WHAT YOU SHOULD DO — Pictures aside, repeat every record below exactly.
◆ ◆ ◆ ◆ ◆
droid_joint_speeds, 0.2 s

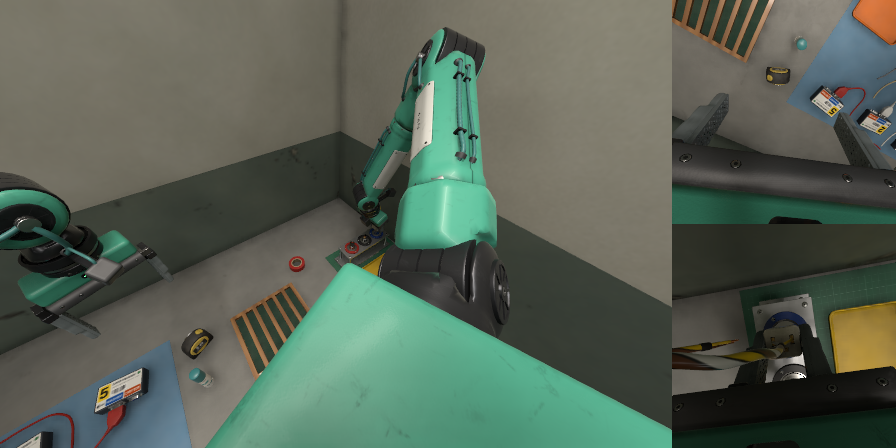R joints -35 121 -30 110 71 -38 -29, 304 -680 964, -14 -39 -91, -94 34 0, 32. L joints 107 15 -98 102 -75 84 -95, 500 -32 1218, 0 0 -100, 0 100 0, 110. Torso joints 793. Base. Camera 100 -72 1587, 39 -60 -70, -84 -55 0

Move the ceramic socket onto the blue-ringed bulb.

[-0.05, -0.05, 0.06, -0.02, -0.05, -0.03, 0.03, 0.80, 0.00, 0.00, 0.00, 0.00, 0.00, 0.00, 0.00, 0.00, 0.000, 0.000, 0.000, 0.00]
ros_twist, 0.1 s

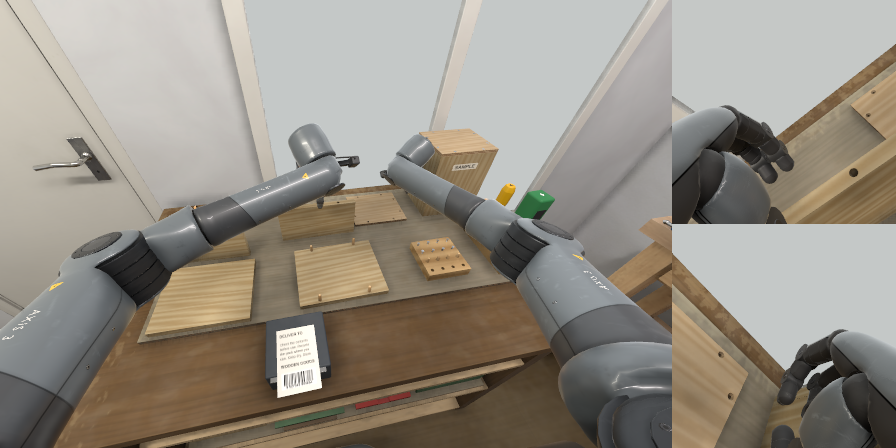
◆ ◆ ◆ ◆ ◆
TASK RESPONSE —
droid_joint_speeds, 0.2 s

R joints -35 121 -30 110 71 -38 -29, 304 -680 964, -14 -39 -91, -94 34 0, 32. L joints 107 15 -98 102 -75 84 -95, 500 -32 1218, 0 0 -100, 0 100 0, 110. Torso joints 793. Base. Camera 100 -72 1587, 39 -60 -70, -84 -55 0

Move the ceramic socket onto the blue-ringed bulb.

[-0.05, -0.05, 0.06, -0.02, -0.05, -0.03, 0.03, 0.80, 0.00, 0.00, 0.00, 0.00, 0.00, 0.00, 0.00, 0.00, 0.000, 0.000, 0.000, 0.00]
ros_twist, 0.1 s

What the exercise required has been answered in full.